I'm not suggesting that gender is different in the same way as species.
Transgenders feel they have the wrong body the same way as someone with clinical lycanthropy feel they have the wrong body.
So if your mind identifies as an eagle you are an eagle? You're dancing around the question, however I get the impression that you don't agree with this. Even though you haven't stated it outright, from your arguments, I suspect that you buy into Teia's hypothesis about the body map being correct.

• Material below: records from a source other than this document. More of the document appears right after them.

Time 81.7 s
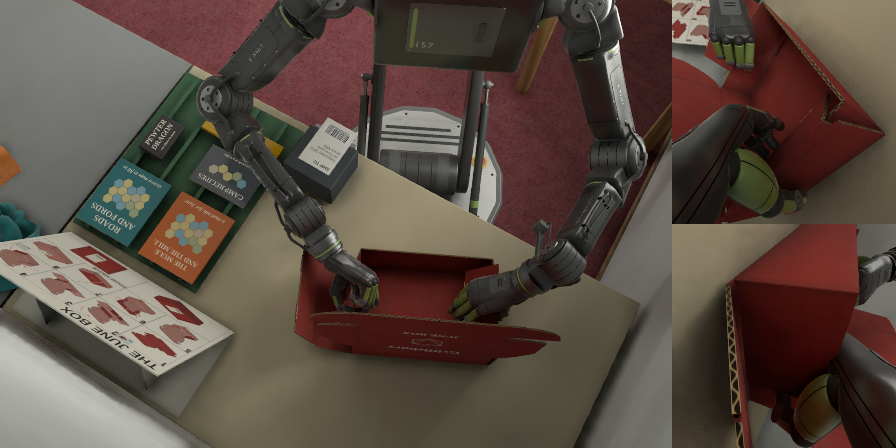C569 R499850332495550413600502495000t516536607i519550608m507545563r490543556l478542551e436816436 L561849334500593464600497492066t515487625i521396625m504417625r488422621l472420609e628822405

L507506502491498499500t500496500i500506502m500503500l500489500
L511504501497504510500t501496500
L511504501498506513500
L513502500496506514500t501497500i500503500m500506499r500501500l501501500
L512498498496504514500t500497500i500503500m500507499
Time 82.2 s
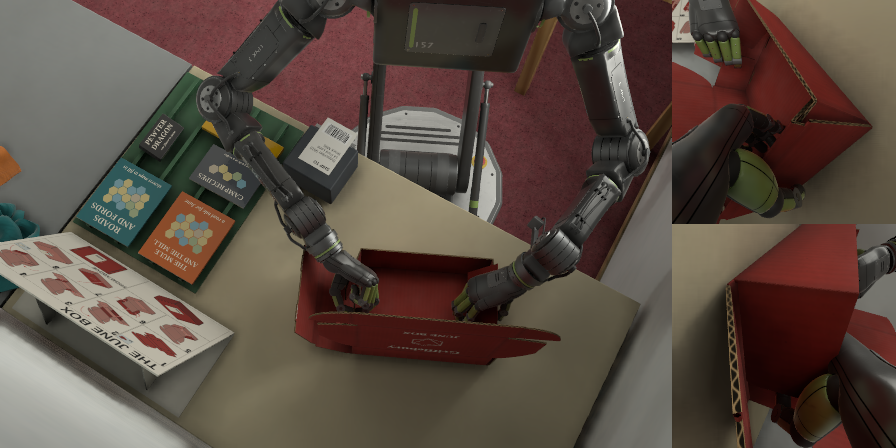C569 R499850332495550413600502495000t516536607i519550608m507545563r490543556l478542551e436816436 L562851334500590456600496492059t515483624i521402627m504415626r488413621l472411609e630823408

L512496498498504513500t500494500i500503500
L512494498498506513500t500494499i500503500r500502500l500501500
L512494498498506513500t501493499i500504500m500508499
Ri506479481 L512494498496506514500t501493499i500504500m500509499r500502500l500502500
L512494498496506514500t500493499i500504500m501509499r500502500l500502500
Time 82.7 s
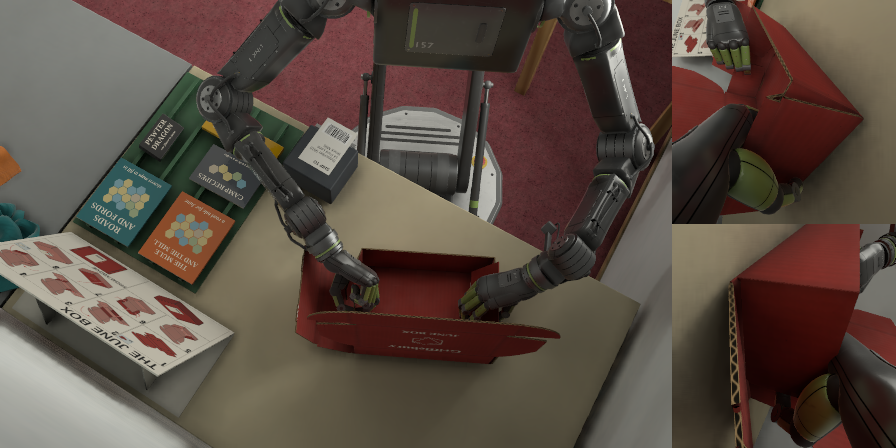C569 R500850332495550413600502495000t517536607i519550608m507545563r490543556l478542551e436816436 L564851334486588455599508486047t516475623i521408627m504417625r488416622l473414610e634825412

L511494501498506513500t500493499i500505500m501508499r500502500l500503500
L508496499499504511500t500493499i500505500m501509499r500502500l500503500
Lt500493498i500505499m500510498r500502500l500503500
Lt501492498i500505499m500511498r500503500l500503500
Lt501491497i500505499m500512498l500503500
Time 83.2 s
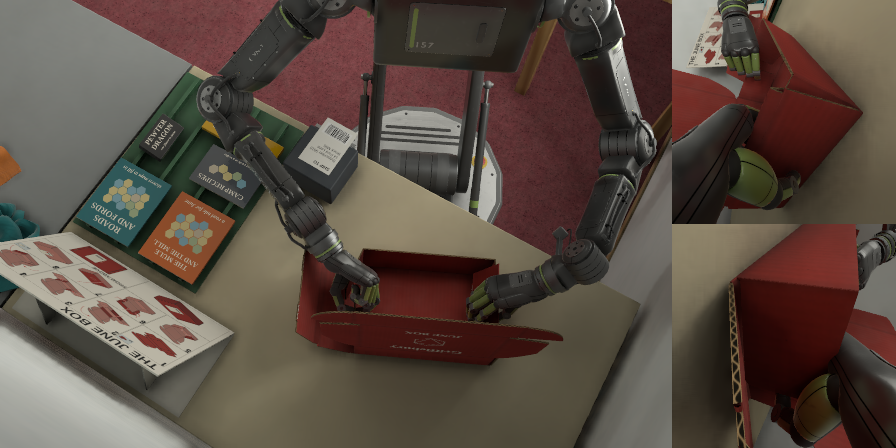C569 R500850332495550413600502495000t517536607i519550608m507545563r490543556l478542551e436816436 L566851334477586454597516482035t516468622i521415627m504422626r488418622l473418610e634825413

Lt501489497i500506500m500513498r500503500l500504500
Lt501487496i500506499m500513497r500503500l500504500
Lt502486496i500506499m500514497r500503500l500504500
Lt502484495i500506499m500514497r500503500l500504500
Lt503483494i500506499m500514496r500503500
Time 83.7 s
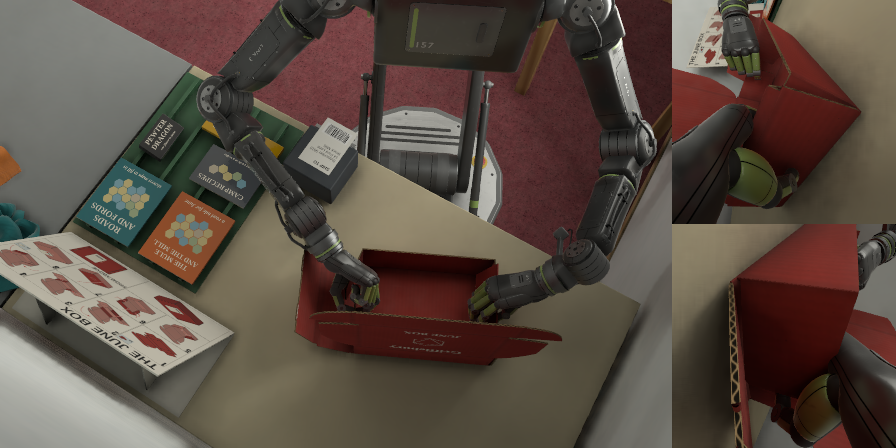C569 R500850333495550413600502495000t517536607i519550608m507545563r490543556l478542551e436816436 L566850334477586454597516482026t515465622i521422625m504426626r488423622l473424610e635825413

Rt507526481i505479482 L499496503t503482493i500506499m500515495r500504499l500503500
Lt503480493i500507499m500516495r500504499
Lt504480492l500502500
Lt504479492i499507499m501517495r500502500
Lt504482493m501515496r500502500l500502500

The problem with your logic is that you said you are your mind, regardless of your body. So whatever body you have, even if its not of your same species, that's what you are.
You don't even buy into that logic, because it's that absurd. You're just making a special exception for sex, because well humans can be a certain sex.
If you don't like the example of clinical lycanthropy, what if someone white identified as being black, would they be black?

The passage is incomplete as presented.